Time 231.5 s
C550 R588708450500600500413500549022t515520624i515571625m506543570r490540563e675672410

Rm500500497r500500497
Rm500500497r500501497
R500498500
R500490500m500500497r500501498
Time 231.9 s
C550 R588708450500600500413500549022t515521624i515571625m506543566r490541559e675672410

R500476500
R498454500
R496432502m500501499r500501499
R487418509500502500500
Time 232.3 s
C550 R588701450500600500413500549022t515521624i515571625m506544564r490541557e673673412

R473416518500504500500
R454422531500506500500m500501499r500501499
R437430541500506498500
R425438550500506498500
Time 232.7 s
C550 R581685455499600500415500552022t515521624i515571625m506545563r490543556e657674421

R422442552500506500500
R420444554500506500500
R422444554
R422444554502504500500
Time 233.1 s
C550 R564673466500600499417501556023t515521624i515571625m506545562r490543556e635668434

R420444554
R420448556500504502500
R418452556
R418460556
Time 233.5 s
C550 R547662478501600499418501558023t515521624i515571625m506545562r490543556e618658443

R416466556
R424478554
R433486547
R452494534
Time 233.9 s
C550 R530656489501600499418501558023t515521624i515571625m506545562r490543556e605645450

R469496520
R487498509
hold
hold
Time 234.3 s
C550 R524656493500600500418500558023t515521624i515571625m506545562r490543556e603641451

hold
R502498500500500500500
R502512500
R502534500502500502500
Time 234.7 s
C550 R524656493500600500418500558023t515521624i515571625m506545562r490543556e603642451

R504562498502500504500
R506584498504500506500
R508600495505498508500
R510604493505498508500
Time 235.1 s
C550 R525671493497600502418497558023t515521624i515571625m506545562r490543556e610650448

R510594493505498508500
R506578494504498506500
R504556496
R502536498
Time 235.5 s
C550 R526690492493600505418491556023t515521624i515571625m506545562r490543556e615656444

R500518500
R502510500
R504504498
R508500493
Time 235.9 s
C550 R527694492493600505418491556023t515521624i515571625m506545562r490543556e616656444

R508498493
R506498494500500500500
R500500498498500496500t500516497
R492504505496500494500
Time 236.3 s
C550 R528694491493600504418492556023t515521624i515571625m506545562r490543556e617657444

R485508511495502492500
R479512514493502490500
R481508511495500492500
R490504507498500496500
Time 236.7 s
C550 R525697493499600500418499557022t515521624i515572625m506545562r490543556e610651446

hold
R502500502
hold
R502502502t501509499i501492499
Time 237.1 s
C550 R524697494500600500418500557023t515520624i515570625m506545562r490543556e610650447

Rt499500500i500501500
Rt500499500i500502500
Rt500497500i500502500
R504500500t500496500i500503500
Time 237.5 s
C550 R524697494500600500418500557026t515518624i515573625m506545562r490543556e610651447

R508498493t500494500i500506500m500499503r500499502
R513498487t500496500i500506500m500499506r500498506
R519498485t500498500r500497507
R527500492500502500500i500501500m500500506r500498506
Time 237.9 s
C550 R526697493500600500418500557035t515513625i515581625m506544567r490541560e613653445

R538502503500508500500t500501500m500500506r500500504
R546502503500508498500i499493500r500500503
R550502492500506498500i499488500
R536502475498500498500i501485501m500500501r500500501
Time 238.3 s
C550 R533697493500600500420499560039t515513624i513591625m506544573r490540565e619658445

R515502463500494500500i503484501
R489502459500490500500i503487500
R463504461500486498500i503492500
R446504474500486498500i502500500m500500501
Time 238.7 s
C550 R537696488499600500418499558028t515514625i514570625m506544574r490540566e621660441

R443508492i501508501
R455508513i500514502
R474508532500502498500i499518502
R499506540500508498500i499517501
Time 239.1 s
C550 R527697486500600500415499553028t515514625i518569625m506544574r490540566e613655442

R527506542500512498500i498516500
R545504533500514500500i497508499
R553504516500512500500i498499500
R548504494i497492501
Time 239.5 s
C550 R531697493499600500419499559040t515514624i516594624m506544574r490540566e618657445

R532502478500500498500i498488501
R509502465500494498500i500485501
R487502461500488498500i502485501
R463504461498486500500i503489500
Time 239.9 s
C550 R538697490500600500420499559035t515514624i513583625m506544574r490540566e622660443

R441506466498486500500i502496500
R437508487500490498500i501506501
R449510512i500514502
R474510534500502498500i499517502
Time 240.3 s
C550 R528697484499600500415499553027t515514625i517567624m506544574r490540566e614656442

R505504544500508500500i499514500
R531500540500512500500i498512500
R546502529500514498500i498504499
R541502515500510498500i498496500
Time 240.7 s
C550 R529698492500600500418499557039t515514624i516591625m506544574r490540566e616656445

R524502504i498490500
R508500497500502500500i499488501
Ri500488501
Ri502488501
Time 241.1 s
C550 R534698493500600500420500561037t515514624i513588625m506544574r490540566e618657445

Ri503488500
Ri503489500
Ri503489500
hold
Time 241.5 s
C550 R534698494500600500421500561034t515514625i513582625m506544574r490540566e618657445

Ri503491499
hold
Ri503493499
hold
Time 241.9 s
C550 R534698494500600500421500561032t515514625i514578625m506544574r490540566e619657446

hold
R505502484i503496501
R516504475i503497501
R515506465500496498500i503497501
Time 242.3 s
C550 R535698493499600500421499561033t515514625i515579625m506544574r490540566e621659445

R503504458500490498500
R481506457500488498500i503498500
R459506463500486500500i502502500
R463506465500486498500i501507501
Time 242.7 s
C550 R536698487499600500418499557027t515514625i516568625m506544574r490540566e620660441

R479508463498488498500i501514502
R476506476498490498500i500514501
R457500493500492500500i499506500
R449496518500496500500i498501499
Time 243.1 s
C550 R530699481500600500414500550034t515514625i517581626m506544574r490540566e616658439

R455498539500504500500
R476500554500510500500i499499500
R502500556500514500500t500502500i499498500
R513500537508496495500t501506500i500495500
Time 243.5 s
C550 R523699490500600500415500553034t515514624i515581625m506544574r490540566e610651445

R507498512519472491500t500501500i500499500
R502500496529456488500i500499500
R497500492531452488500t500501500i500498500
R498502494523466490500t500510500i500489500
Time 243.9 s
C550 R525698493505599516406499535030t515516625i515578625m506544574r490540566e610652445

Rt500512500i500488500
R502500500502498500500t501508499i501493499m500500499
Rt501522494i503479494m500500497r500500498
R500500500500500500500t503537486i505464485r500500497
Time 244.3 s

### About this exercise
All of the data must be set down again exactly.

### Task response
Time 231.5 s
C550 R588708450500600500413500549022t515520624i515571625m506543570r490540563e675672410

Rm500500497r500500497
Rm500500497r500501497
R500498500
R500490500m500500497r500501498
Time 231.9 s
C550 R588708450500600500413500549022t515521624i515571625m506543566r490541559e675672410

R500476500
R498454500
R496432502m500501499r500501499
R487418509500502500500
Time 232.3 s
C550 R588701450500600500413500549022t515521624i515571625m506544564r490541557e673673412

R473416518500504500500
R454422531500506500500m500501499r500501499
R437430541500506498500
R425438550500506498500
Time 232.7 s
C550 R581685455499600500415500552022t515521624i515571625m506545563r490543556e657674421

R422442552500506500500
R420444554500506500500
R422444554
R422444554502504500500
Time 233.1 s
C550 R564673466500600499417501556023t515521624i515571625m506545562r490543556e635668434

R420444554
R420448556500504502500
R418452556
R418460556
Time 233.5 s
C550 R547662478501600499418501558023t515521624i515571625m506545562r490543556e618658443

R416466556
R424478554
R433486547
R452494534
Time 233.9 s
C550 R530656489501600499418501558023t515521624i515571625m506545562r490543556e605645450

R469496520
R487498509
hold
hold
Time 234.3 s
C550 R524656493500600500418500558023t515521624i515571625m506545562r490543556e603641451

hold
R502498500500500500500
R502512500
R502534500502500502500
Time 234.7 s
C550 R524656493500600500418500558023t515521624i515571625m506545562r490543556e603642451

R504562498502500504500
R506584498504500506500
R508600495505498508500
R510604493505498508500
Time 235.1 s
C550 R525671493497600502418497558023t515521624i515571625m506545562r490543556e610650448

R510594493505498508500
R506578494504498506500
R504556496
R502536498
Time 235.5 s
C550 R526690492493600505418491556023t515521624i515571625m506545562r490543556e615656444

R500518500
R502510500
R504504498
R508500493
Time 235.9 s
C550 R527694492493600505418491556023t515521624i515571625m506545562r490543556e616656444

R508498493
R506498494500500500500
R500500498498500496500t500516497
R492504505496500494500
Time 236.3 s
C550 R528694491493600504418492556023t515521624i515571625m506545562r490543556e617657444

R485508511495502492500
R479512514493502490500
R481508511495500492500
R490504507498500496500
Time 236.7 s
C550 R525697493499600500418499557022t515521624i515572625m506545562r490543556e610651446

hold
R502500502
hold
R502502502t501509499i501492499
Time 237.1 s
C550 R524697494500600500418500557023t515520624i515570625m506545562r490543556e610650447

Rt499500500i500501500
Rt500499500i500502500
Rt500497500i500502500
R504500500t500496500i500503500
Time 237.5 s
C550 R524697494500600500418500557026t515518624i515573625m506545562r490543556e610651447

R508498493t500494500i500506500m500499503r500499502
R513498487t500496500i500506500m500499506r500498506
R519498485t500498500r500497507
R527500492500502500500i500501500m500500506r500498506
Time 237.9 s
C550 R526697493500600500418500557035t515513625i515581625m506544567r490541560e613653445

R538502503500508500500t500501500m500500506r500500504
R546502503500508498500i499493500r500500503
R550502492500506498500i499488500
R536502475498500498500i501485501m500500501r500500501
Time 238.3 s
C550 R533697493500600500420499560039t515513624i513591625m506544573r490540565e619658445

R515502463500494500500i503484501
R489502459500490500500i503487500
R463504461500486498500i503492500
R446504474500486498500i502500500m500500501
Time 238.7 s
C550 R537696488499600500418499558028t515514625i514570625m506544574r490540566e621660441

R443508492i501508501
R455508513i500514502
R474508532500502498500i499518502
R499506540500508498500i499517501
Time 239.1 s
C550 R527697486500600500415499553028t515514625i518569625m506544574r490540566e613655442

R527506542500512498500i498516500
R545504533500514500500i497508499
R553504516500512500500i498499500
R548504494i497492501
Time 239.5 s
C550 R531697493499600500419499559040t515514624i516594624m506544574r490540566e618657445

R532502478500500498500i498488501
R509502465500494498500i500485501
R487502461500488498500i502485501
R463504461498486500500i503489500
Time 239.9 s
C550 R538697490500600500420499559035t515514624i513583625m506544574r490540566e622660443

R441506466498486500500i502496500
R437508487500490498500i501506501
R449510512i500514502
R474510534500502498500i499517502
Time 240.3 s
C550 R528697484499600500415499553027t515514625i517567624m506544574r490540566e614656442

R505504544500508500500i499514500
R531500540500512500500i498512500
R546502529500514498500i498504499
R541502515500510498500i498496500
Time 240.7 s
C550 R529698492500600500418499557039t515514624i516591625m506544574r490540566e616656445

R524502504i498490500
R508500497500502500500i499488501
Ri500488501
Ri502488501
Time 241.1 s
C550 R534698493500600500420500561037t515514624i513588625m506544574r490540566e618657445

Ri503488500
Ri503489500
Ri503489500
hold
Time 241.5 s
C550 R534698494500600500421500561034t515514625i513582625m506544574r490540566e618657445

Ri503491499
hold
Ri503493499
hold
Time 241.9 s
C550 R534698494500600500421500561032t515514625i514578625m506544574r490540566e619657446

hold
R505502484i503496501
R516504475i503497501
R515506465500496498500i503497501
Time 242.3 s
C550 R535698493499600500421499561033t515514625i515579625m506544574r490540566e621659445

R503504458500490498500
R481506457500488498500i503498500
R459506463500486500500i502502500
R463506465500486498500i501507501
Time 242.7 s
C550 R536698487499600500418499557027t515514625i516568625m506544574r490540566e620660441

R479508463498488498500i501514502
R476506476498490498500i500514501
R457500493500492500500i499506500
R449496518500496500500i498501499
Time 243.1 s
C550 R530699481500600500414500550034t515514625i517581626m506544574r490540566e616658439

R455498539500504500500
R476500554500510500500i499499500
R502500556500514500500t500502500i499498500
R513500537508496495500t501506500i500495500
Time 243.5 s
C550 R523699490500600500415500553034t515514624i515581625m506544574r490540566e610651445

R507498512519472491500t500501500i500499500
R502500496529456488500i500499500
R497500492531452488500t500501500i500498500
R498502494523466490500t500510500i500489500
Time 243.9 s
C550 R525698493505599516406499535030t515516625i515578625m506544574r490540566e610652445

Rt500512500i500488500
R502500500502498500500t501508499i501493499m500500499
Rt501522494i503479494m500500497r500500498
R500500500500500500500t503537486i505464485r500500497
Time 244.3 s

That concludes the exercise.